Scale the DataStax Apache Pulsar™ connector
The parallelism
parameter specifies the number of workers (instances) that run for an Apache Pulsar™ sink.
You can set the parallelism factor when you create a sink or modify it afterwards.
The default parallelism factor is 1
.
Configure parallelism when creating a sink
To configure parallelism when you create a sink, add the --parallelism
flag to the pulsar-admin sinks create
command and specify the number of instances:
The following example creates a Pulsar sink with a parallelism factor of 3:
bin/pulsar-admin sinks create \
--name dse-sink-kv \
--classname com.datastax.oss.sink.pulsar.StringCassandraSinkTask \
--parallelism 3 \
--sink-config-file conf/qs.yml \
--sink-type cassandra-enhanced \
--tenant public \
--namespace default \
--inputs "persistent://public/default/example_topic"

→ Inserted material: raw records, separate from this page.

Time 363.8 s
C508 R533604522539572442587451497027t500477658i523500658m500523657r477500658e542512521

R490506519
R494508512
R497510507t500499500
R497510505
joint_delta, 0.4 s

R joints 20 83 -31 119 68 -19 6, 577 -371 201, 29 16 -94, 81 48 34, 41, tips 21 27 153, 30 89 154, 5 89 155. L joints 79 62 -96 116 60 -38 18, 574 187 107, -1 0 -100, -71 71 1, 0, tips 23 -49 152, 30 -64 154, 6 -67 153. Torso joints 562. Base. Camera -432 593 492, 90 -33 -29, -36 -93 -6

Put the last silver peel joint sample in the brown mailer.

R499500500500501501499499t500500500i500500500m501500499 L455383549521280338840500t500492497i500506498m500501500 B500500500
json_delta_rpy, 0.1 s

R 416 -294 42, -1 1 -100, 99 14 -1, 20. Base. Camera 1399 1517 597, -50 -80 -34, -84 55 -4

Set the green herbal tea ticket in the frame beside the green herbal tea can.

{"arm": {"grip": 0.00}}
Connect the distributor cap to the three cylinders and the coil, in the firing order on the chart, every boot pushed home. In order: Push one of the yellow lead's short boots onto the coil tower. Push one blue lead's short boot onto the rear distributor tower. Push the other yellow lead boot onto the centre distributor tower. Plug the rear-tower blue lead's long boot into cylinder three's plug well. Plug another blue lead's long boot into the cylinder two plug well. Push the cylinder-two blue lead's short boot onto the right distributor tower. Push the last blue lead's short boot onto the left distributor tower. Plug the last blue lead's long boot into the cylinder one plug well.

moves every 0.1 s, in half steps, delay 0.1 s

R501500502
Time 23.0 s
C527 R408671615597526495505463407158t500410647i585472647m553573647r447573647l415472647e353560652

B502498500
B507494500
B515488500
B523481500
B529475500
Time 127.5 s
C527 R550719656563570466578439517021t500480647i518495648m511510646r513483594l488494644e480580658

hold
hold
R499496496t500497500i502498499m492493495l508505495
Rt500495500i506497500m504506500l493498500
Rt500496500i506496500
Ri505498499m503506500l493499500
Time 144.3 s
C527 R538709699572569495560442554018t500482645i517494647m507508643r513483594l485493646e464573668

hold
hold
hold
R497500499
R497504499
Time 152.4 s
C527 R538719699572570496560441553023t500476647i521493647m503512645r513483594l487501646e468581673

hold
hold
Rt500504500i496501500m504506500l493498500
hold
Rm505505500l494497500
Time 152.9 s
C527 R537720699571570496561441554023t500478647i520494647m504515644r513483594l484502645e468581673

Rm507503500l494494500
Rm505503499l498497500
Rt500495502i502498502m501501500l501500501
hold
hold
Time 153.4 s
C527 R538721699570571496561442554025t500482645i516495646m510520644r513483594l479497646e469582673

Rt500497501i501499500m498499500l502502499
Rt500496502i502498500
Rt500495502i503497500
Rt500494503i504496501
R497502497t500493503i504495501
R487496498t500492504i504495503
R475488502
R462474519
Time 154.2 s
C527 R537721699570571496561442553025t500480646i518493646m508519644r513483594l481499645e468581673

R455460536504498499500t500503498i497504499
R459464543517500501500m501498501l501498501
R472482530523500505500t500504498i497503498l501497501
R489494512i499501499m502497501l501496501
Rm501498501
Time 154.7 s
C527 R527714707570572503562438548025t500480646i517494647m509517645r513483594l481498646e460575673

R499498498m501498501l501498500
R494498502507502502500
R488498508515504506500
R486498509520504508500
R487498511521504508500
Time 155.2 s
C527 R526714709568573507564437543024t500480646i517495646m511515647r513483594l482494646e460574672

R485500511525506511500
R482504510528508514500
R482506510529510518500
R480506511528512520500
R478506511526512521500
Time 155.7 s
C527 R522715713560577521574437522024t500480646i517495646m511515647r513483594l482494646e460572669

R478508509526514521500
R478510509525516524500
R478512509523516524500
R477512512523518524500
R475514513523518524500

With this configuration, the sink runs three parallel instances of this sink.
Modify parallelism for an existing sink
To modify the parallelism factor of an existing sink, use the pulsar-admin sinks update
command and specify the desired parallelism factor
For example, to change the parallelism factor to 3 for a sink named dse-sink-kv
, run the following command:
bin/pulsar-admin sinks update --name dse-sink-kv --parallelism 3
If the parallelism factor increased, the command starts new instances to scale up to the new value. If the factor decreased, the command stops existing instances to scale down to the new value.